Klub Baca Aksara Paparkan Virus Baca Anak Muda di Jepara Lewat Buku
- Vivajogja
VIVAJogja – JEPARA, Semangat literasi yang diwariskan pahlawan emansipasi wanita, RA Kartini telah mengakar kuat dan tumbuh subur di tanah kelahirannya Jepara.
Belakangan ini, sejumlah komunitas buku mulai bermunculan dan bergeliat seakan menunjukkan api literasi di kota ukir yang tak ingin redup.
Melalui diskusi santai, obrolan ringan namun bermakna, saling berbagi buku bacaan menjadi ruang-ruang intim yang mudah dijumpai di masyarakat.
Hal itu yang sedang diupayakan salah satu komunitas buku yang berbasis di Jepara bagian Selatan, yakni Klub Baca Aksara. Di kedai Imeda Coffee Desa Robayan, Kecamatan Kalinyamatan, Jepara itu, mereka tak hanya membincangkan buku, tetapi juga menghadirkan ruang diskusi untuk menularkan virus baca kepada masyarakat.
Di tengah budaya scrolling dan zaman di mana orang dapat berinteraksi dengan siapa saja dalam hitungan detik, para pecandu buku ini lebih memilih berinteraksi dengan cara yang lebih sederhana, yakni diskusi buku.
Penggiat Klub Baca Aksara, Friska Dwi Aprilia mengatakan bahwa gerakan ini muncul berawal dari keresahan dalam mencari ruang atau wadah dalam membahas buku.
Ia mengungkapkan, sebenarnya di Jepara banyak anak muda yang hobi membaca, namun terkendala wadah dalam mengekspresikan kesamaan hobinya.
Terlebih di wilayah Jepara Selatan, dia melihat belum ada komunitas yang merangkul para pecandu buku ini untuk berkumpul dan bertukar bahan bacaan secara langsung.
"Kami awalnya hanya ingin menghadirkan ruang temu, supaya teman-teman di sekitar sini juga punya tempat untuk berbagi cerita, terutama soal buku," ujar Friska, Minggu (28/6).

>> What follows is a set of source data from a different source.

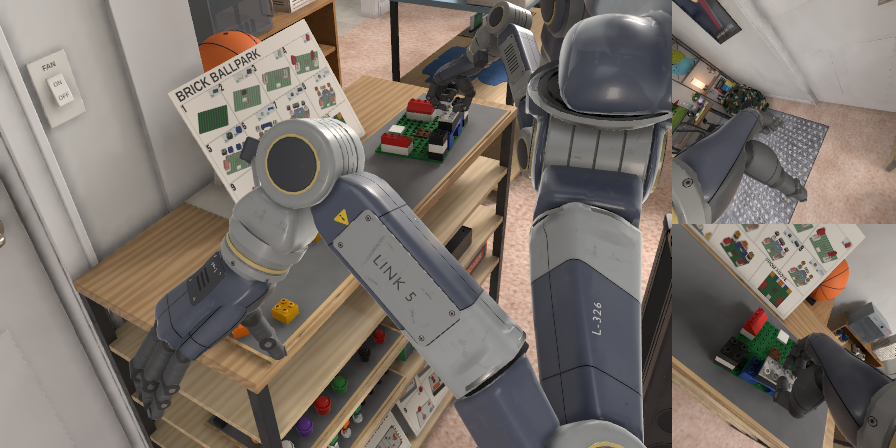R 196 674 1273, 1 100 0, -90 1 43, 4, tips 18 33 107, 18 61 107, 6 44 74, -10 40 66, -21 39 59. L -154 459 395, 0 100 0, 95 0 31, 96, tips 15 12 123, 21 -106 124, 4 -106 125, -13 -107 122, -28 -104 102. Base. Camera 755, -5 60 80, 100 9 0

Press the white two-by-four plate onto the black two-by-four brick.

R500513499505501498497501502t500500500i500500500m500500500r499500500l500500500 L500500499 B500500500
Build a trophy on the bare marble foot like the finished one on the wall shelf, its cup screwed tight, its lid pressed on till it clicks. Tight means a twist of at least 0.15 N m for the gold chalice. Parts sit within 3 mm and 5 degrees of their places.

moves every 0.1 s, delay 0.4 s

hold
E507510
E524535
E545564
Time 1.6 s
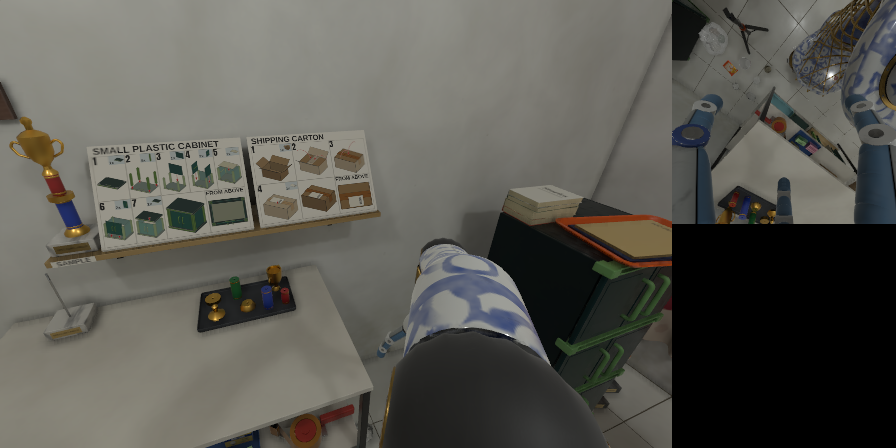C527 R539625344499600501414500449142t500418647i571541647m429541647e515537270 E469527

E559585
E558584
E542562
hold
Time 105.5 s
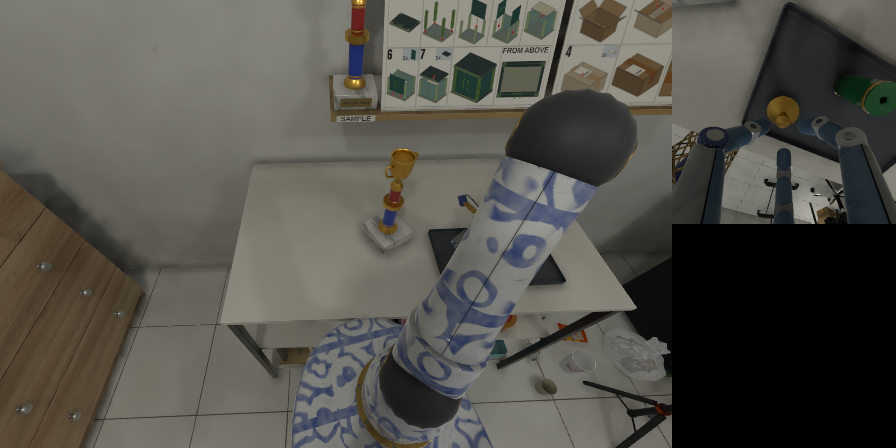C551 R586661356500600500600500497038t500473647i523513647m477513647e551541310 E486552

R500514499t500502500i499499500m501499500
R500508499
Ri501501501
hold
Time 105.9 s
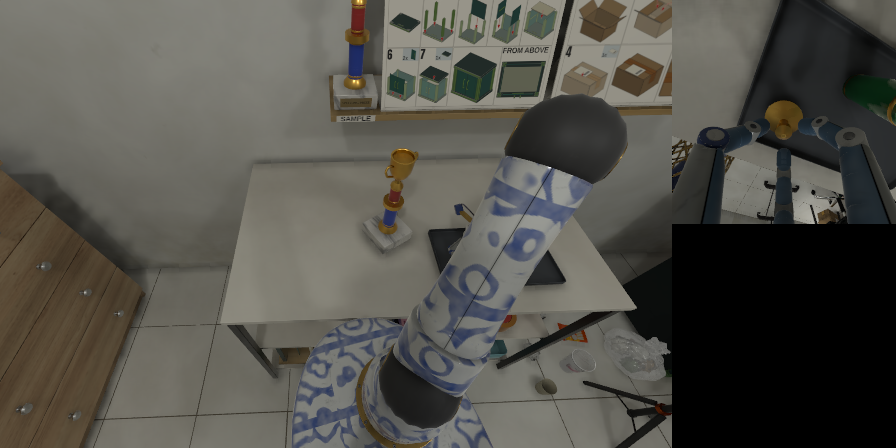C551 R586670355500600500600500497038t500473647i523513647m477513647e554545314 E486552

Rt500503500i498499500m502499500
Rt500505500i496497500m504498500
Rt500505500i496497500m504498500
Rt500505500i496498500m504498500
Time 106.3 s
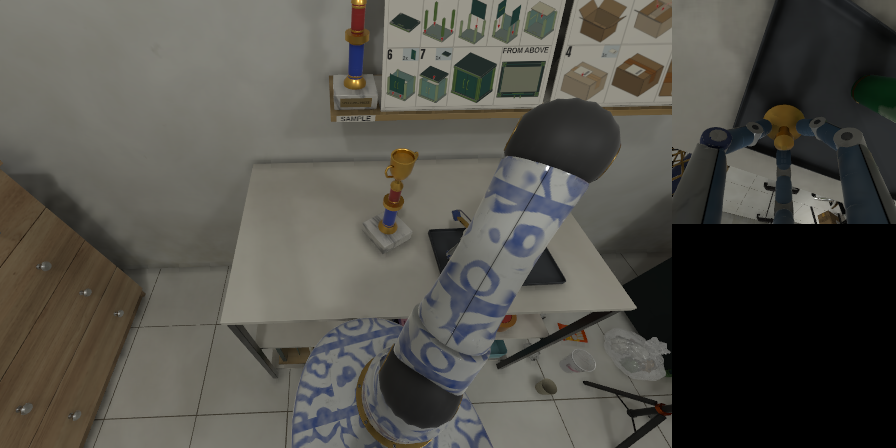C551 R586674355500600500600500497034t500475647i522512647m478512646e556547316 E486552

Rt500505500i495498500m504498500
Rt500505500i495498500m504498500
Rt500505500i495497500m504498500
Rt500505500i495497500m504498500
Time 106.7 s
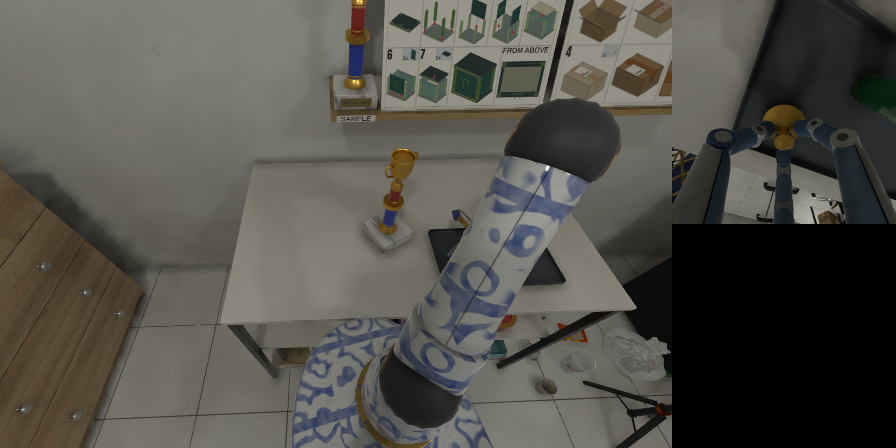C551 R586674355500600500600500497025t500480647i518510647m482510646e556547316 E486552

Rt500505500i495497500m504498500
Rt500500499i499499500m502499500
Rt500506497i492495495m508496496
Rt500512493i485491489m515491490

Meskipun tak banyak orang, diskusi yang berjalan cukup intens. Sejak pukul 16.00 WIB yang diawali dengan silent reading, obrolan soal buku berlangsung mengalir hingga lima jam lamanya, tentu dengan jeda seperti adzan magrib dan istirahat sejenak.
Friska mengakui diskusi semacam itu justru lebih efektif dan intens dalam membahas buku. Setiap peserta diminta mengutarakan pendapatnya tentang buku yang dibaca atau topik yang sedang diobrolkan.
Tak muluk-muluk soal pemajuan literasi daerah, komunitas itu justru hadir dengan cara yang lebih jujur, memperbanyak diskusi dan sharing bacaan tanpa menghiraukan dokumentasi berlebih atau unggahan fomo di media sosial.